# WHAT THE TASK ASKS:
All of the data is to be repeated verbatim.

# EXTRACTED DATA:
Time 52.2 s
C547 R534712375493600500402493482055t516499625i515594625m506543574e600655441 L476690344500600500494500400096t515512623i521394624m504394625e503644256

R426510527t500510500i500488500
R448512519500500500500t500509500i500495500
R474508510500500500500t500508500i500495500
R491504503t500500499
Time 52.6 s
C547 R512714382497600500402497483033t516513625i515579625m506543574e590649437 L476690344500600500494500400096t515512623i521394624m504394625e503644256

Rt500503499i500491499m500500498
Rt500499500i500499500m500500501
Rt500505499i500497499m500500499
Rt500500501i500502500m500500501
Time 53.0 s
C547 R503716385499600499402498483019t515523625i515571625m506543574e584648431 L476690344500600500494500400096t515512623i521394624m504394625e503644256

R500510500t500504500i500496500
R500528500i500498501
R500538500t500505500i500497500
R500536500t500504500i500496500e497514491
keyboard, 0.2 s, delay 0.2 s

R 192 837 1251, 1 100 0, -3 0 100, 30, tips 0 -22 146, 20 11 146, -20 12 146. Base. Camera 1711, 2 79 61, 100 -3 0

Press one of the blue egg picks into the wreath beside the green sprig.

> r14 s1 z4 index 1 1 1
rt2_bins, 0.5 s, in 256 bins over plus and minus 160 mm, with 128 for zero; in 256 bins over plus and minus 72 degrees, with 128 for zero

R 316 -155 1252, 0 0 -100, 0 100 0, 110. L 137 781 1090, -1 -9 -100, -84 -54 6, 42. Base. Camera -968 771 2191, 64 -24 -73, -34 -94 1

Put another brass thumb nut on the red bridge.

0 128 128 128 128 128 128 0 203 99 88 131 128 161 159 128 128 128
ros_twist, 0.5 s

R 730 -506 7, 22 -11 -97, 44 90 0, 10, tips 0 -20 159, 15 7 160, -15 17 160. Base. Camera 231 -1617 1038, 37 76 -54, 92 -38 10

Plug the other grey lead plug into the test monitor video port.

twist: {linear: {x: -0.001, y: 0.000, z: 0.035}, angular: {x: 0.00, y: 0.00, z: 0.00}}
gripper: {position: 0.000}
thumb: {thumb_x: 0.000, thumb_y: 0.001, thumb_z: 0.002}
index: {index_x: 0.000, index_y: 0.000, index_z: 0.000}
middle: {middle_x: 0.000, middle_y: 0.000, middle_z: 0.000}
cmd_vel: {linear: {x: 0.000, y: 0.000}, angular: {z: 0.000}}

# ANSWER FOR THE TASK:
Time 52.2 s
C547 R534712375493600500402493482055t516499625i515594625m506543574e600655441 L476690344500600500494500400096t515512623i521394624m504394625e503644256

R426510527t500510500i500488500
R448512519500500500500t500509500i500495500
R474508510500500500500t500508500i500495500
R491504503t500500499
Time 52.6 s
C547 R512714382497600500402497483033t516513625i515579625m506543574e590649437 L476690344500600500494500400096t515512623i521394624m504394625e503644256

Rt500503499i500491499m500500498
Rt500499500i500499500m500500501
Rt500505499i500497499m500500499
Rt500500501i500502500m500500501
Time 53.0 s
C547 R503716385499600499402498483019t515523625i515571625m506543574e584648431 L476690344500600500494500400096t515512623i521394624m504394625e503644256

R500510500t500504500i500496500
R500528500i500498501
R500538500t500505500i500497500
R500536500t500504500i500496500e497514491
keyboard, 0.2 s, delay 0.2 s

R 192 837 1251, 1 100 0, -3 0 100, 30, tips 0 -22 146, 20 11 146, -20 12 146. Base. Camera 1711, 2 79 61, 100 -3 0

Press one of the blue egg picks into the wreath beside the green sprig.

> r14 s1 z4 index 1 1 1
rt2_bins, 0.5 s, in 256 bins over plus and minus 160 mm, with 128 for zero; in 256 bins over plus and minus 72 degrees, with 128 for zero

R 316 -155 1252, 0 0 -100, 0 100 0, 110. L 137 781 1090, -1 -9 -100, -84 -54 6, 42. Base. Camera -968 771 2191, 64 -24 -73, -34 -94 1

Put another brass thumb nut on the red bridge.

0 128 128 128 128 128 128 0 203 99 88 131 128 161 159 128 128 128
ros_twist, 0.5 s

R 730 -506 7, 22 -11 -97, 44 90 0, 10, tips 0 -20 159, 15 7 160, -15 17 160. Base. Camera 231 -1617 1038, 37 76 -54, 92 -38 10

Plug the other grey lead plug into the test monitor video port.

twist: {linear: {x: -0.001, y: 0.000, z: 0.035}, angular: {x: 0.00, y: 0.00, z: 0.00}}
gripper: {position: 0.000}
thumb: {thumb_x: 0.000, thumb_y: 0.001, thumb_z: 0.002}
index: {index_x: 0.000, index_y: 0.000, index_z: 0.000}
middle: {middle_x: 0.000, middle_y: 0.000, middle_z: 0.000}
cmd_vel: {linear: {x: 0.000, y: 0.000}, angular: {z: 0.000}}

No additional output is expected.